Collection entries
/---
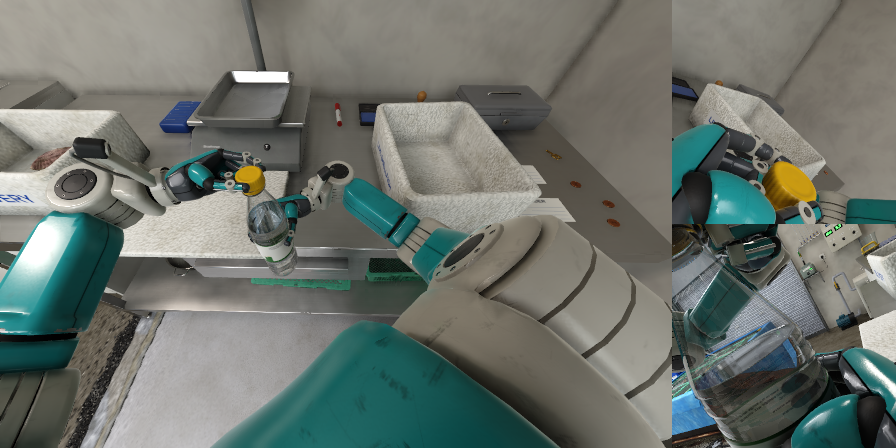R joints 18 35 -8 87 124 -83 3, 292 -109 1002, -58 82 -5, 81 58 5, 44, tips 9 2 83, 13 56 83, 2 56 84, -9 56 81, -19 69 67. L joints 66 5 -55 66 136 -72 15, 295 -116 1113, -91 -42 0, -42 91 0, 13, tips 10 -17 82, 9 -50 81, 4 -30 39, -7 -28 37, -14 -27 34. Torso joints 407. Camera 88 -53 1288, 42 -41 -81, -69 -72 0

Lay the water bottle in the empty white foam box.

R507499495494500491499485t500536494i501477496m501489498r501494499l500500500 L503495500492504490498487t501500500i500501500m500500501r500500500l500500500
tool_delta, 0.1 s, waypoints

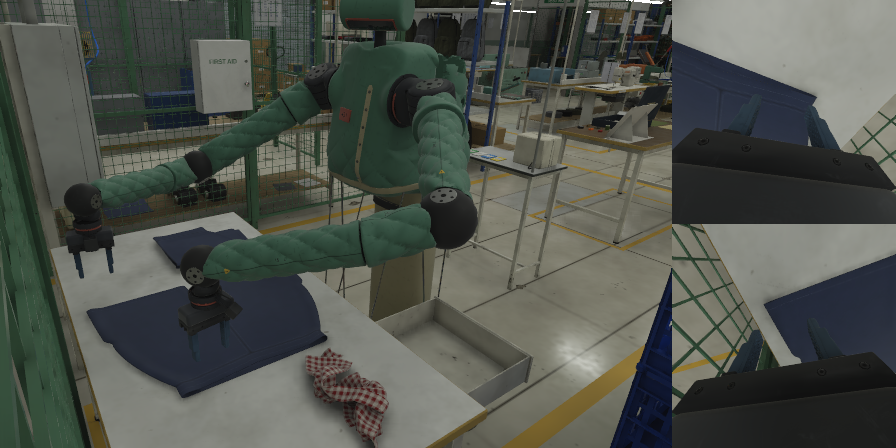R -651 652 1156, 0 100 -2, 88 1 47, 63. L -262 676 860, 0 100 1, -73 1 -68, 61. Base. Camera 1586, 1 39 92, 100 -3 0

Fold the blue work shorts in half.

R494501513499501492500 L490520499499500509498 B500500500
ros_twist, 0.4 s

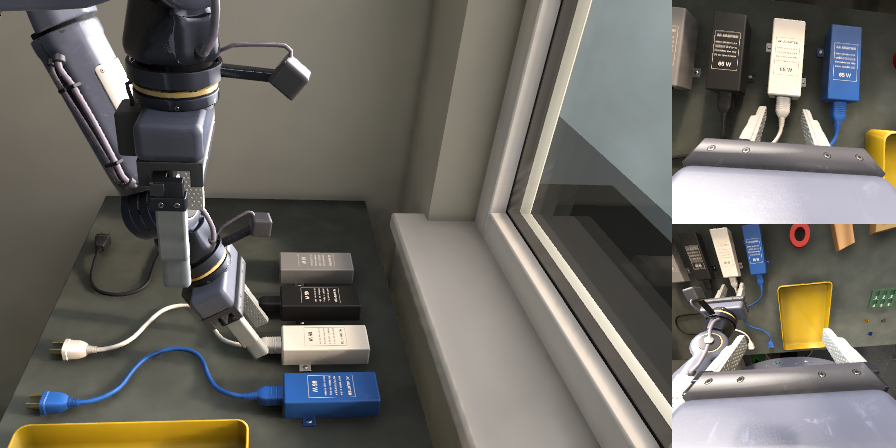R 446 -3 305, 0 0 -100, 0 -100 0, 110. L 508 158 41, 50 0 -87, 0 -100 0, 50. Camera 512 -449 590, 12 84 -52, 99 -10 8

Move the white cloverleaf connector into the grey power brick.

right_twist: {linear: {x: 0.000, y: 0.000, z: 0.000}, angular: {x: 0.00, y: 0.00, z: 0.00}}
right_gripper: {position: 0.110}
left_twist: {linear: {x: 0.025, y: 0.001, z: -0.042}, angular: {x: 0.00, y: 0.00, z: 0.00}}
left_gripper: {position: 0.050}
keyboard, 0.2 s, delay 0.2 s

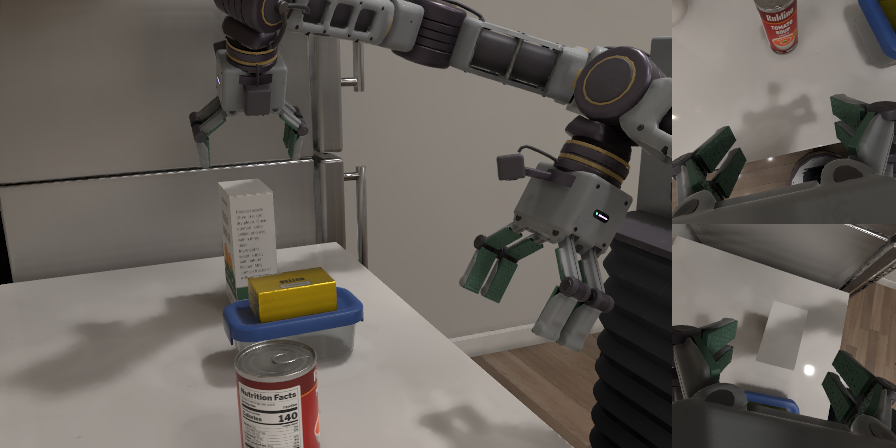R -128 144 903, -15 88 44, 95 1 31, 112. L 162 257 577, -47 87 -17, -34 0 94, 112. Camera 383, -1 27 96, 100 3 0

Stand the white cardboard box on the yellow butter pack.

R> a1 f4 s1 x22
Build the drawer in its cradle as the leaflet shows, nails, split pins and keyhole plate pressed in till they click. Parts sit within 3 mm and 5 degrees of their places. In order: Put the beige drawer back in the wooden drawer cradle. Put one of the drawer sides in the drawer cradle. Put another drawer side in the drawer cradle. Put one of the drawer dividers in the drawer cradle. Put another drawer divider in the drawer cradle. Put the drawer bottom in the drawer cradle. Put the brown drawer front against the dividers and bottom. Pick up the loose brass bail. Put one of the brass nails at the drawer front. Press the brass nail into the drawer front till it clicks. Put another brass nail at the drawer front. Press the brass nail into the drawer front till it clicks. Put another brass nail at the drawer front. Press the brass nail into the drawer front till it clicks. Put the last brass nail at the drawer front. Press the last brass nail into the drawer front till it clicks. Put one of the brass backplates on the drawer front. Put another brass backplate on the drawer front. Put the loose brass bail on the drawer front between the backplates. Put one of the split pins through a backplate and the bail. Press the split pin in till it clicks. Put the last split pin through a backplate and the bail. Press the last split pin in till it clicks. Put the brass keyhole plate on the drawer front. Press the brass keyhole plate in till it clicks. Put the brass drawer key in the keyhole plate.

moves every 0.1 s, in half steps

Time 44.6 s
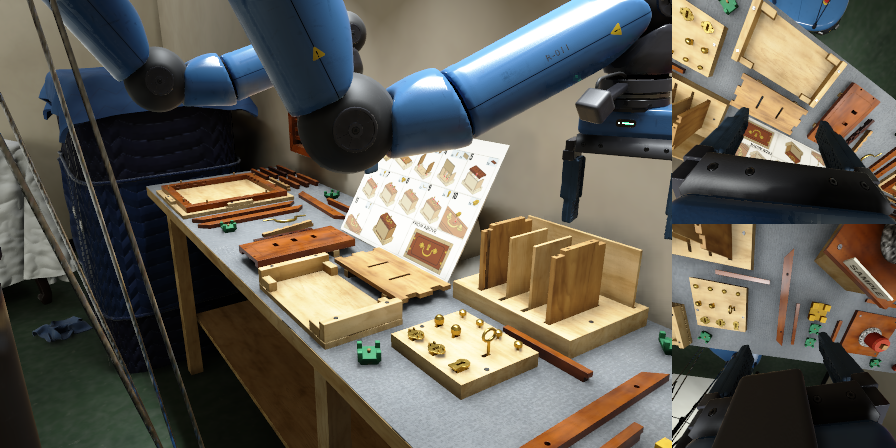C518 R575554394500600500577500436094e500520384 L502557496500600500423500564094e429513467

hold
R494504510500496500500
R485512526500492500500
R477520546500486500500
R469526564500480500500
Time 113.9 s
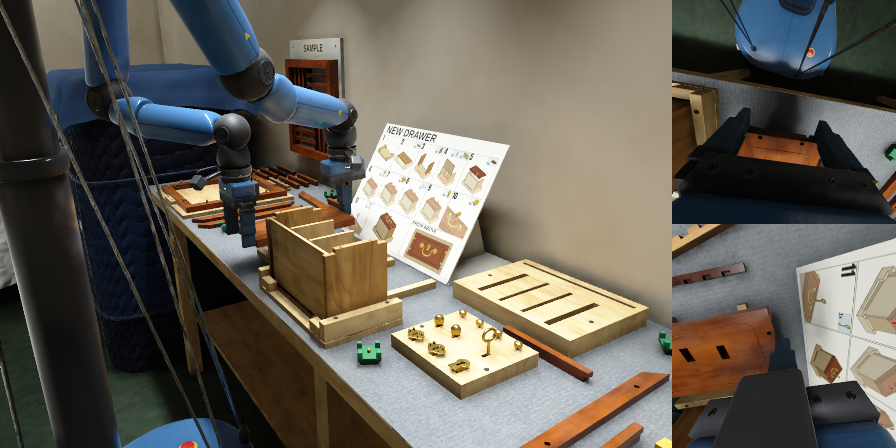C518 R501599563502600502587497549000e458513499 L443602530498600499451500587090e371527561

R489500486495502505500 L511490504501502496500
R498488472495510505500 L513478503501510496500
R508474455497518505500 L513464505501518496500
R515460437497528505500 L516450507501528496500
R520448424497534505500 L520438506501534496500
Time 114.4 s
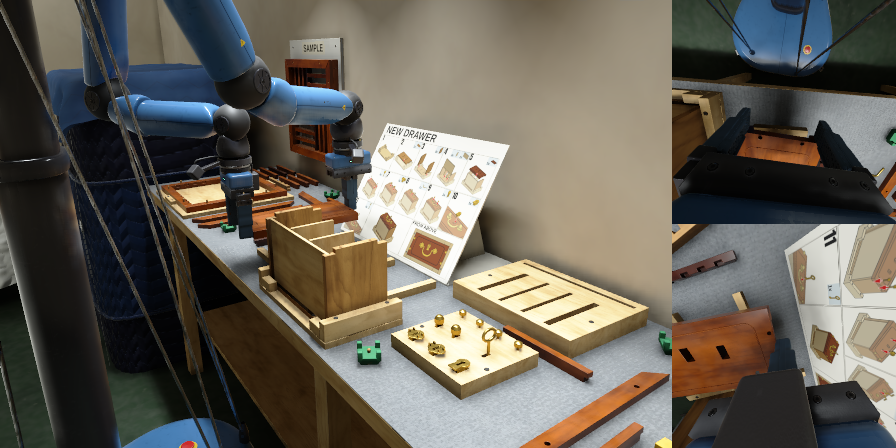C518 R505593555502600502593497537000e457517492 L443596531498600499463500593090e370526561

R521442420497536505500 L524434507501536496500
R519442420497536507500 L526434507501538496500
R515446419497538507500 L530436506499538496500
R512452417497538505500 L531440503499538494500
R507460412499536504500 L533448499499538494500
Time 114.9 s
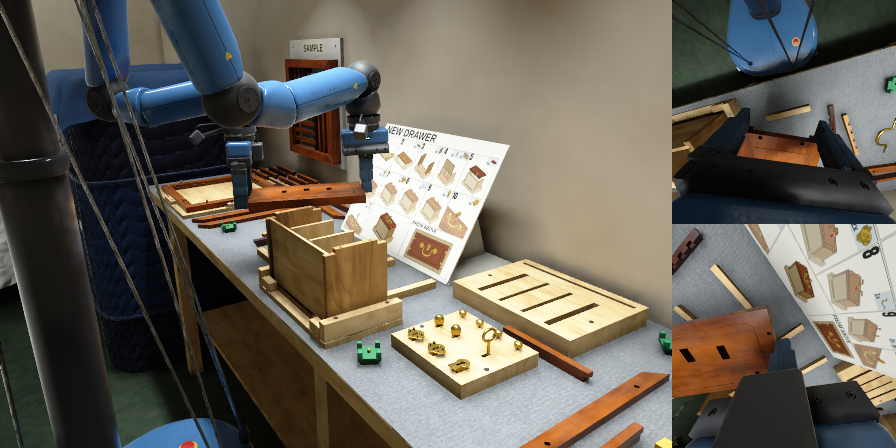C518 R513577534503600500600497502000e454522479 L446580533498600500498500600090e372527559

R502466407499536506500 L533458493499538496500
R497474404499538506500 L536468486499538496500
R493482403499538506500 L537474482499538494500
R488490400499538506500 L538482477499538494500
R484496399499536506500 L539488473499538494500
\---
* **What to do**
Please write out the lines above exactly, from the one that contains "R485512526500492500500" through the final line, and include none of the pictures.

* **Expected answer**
R485512526500492500500
R477520546500486500500
R469526564500480500500
Time 113.9 s
C518 R501599563502600502587497549000e458513499 L443602530498600499451500587090e371527561

R489500486495502505500 L511490504501502496500
R498488472495510505500 L513478503501510496500
R508474455497518505500 L513464505501518496500
R515460437497528505500 L516450507501528496500
R520448424497534505500 L520438506501534496500
Time 114.4 s
C518 R505593555502600502593497537000e457517492 L443596531498600499463500593090e370526561

R521442420497536505500 L524434507501536496500
R519442420497536507500 L526434507501538496500
R515446419497538507500 L530436506499538496500
R512452417497538505500 L531440503499538494500
R507460412499536504500 L533448499499538494500
Time 114.9 s
C518 R513577534503600500600497502000e454522479 L446580533498600500498500600090e372527559

R502466407499536506500 L533458493499538496500
R497474404499538506500 L536468486499538496500
R493482403499538506500 L537474482499538494500
R488490400499538506500 L538482477499538494500
R484496399499536506500 L539488473499538494500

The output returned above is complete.